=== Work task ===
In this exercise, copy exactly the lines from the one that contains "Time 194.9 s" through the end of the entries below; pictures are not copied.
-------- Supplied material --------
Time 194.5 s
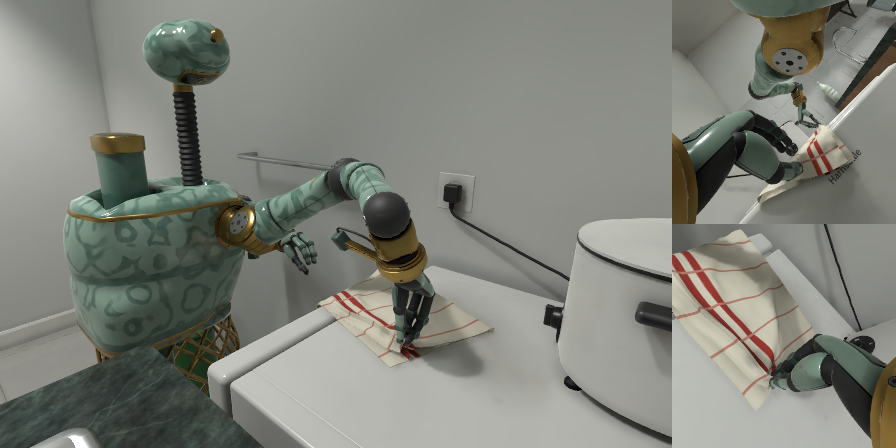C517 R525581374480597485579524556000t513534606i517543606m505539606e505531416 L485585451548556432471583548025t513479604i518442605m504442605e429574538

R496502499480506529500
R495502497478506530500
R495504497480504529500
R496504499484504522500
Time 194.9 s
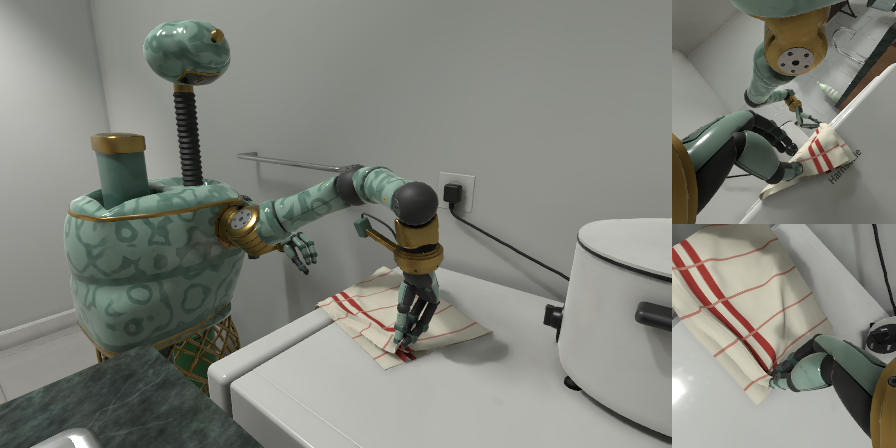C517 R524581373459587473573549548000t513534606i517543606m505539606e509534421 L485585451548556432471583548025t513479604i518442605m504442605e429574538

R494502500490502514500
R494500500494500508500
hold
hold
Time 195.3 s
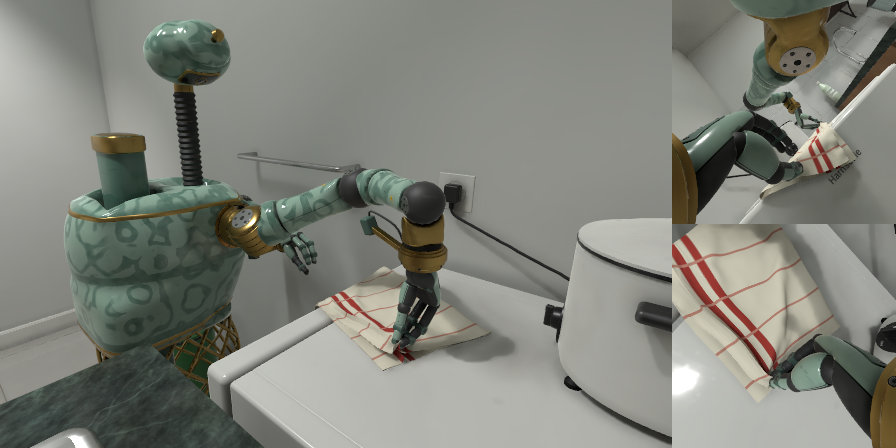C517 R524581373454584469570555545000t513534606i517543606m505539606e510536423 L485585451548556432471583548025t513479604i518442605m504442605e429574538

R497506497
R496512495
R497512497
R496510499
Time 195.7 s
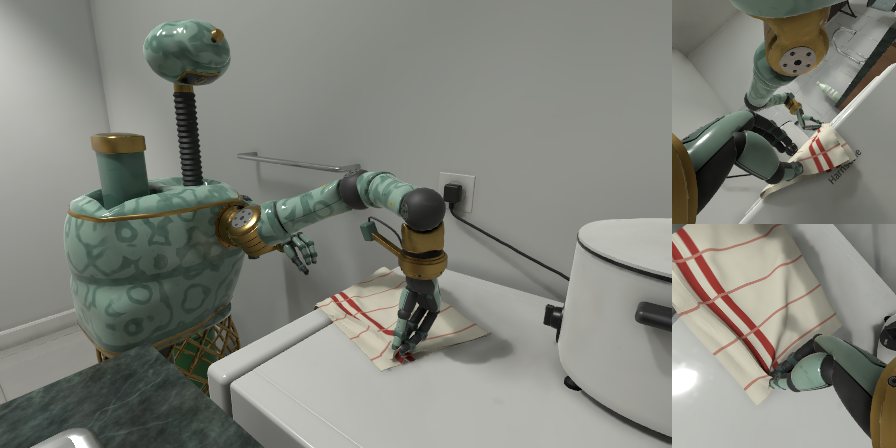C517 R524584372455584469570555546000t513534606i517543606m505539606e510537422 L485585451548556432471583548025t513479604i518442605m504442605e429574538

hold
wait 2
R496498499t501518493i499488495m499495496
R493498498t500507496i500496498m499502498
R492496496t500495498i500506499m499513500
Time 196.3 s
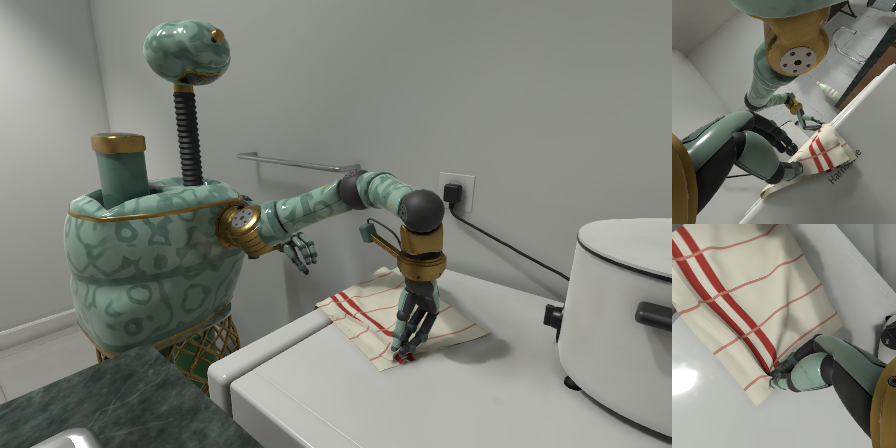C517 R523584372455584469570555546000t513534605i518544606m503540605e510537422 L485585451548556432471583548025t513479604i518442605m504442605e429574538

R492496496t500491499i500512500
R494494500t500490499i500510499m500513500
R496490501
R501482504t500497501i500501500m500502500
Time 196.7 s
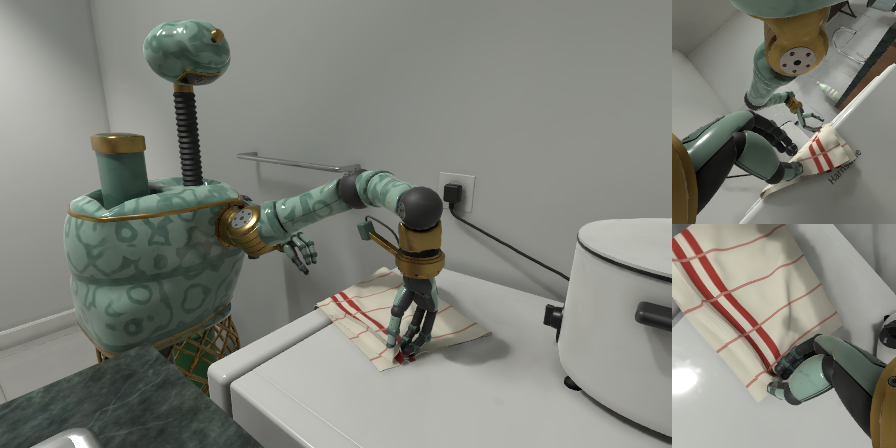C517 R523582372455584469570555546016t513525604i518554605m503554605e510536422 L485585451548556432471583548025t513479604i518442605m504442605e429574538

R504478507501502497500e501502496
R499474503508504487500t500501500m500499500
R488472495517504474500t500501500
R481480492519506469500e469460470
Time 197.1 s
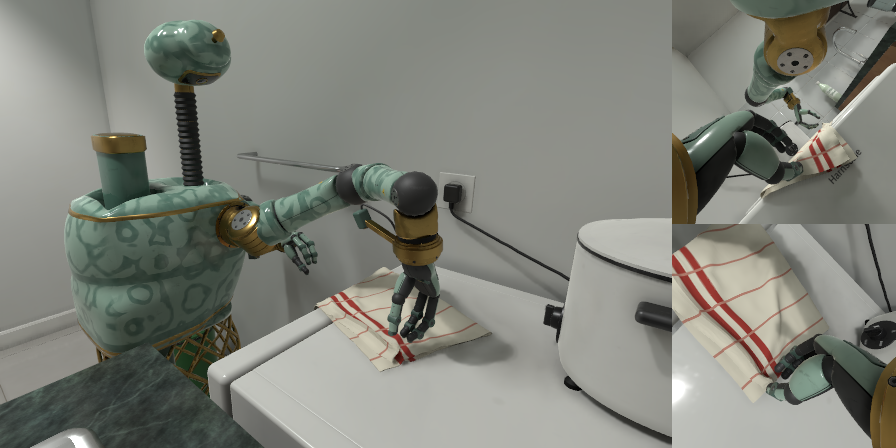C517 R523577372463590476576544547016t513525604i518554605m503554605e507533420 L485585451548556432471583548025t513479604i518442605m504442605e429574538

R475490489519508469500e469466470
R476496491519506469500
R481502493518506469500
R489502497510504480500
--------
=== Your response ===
Time 194.9 s
C517 R524581373459587473573549548000t513534606i517543606m505539606e509534421 L485585451548556432471583548025t513479604i518442605m504442605e429574538

R494502500490502514500
R494500500494500508500
hold
hold
Time 195.3 s
C517 R524581373454584469570555545000t513534606i517543606m505539606e510536423 L485585451548556432471583548025t513479604i518442605m504442605e429574538

R497506497
R496512495
R497512497
R496510499
Time 195.7 s
C517 R524584372455584469570555546000t513534606i517543606m505539606e510537422 L485585451548556432471583548025t513479604i518442605m504442605e429574538

hold
wait 2
R496498499t501518493i499488495m499495496
R493498498t500507496i500496498m499502498
R492496496t500495498i500506499m499513500
Time 196.3 s
C517 R523584372455584469570555546000t513534605i518544606m503540605e510537422 L485585451548556432471583548025t513479604i518442605m504442605e429574538

R492496496t500491499i500512500
R494494500t500490499i500510499m500513500
R496490501
R501482504t500497501i500501500m500502500
Time 196.7 s
C517 R523582372455584469570555546016t513525604i518554605m503554605e510536422 L485585451548556432471583548025t513479604i518442605m504442605e429574538

R504478507501502497500e501502496
R499474503508504487500t500501500m500499500
R488472495517504474500t500501500
R481480492519506469500e469460470
Time 197.1 s
C517 R523577372463590476576544547016t513525604i518554605m503554605e507533420 L485585451548556432471583548025t513479604i518442605m504442605e429574538

R475490489519508469500e469466470
R476496491519506469500
R481502493518506469500
R489502497510504480500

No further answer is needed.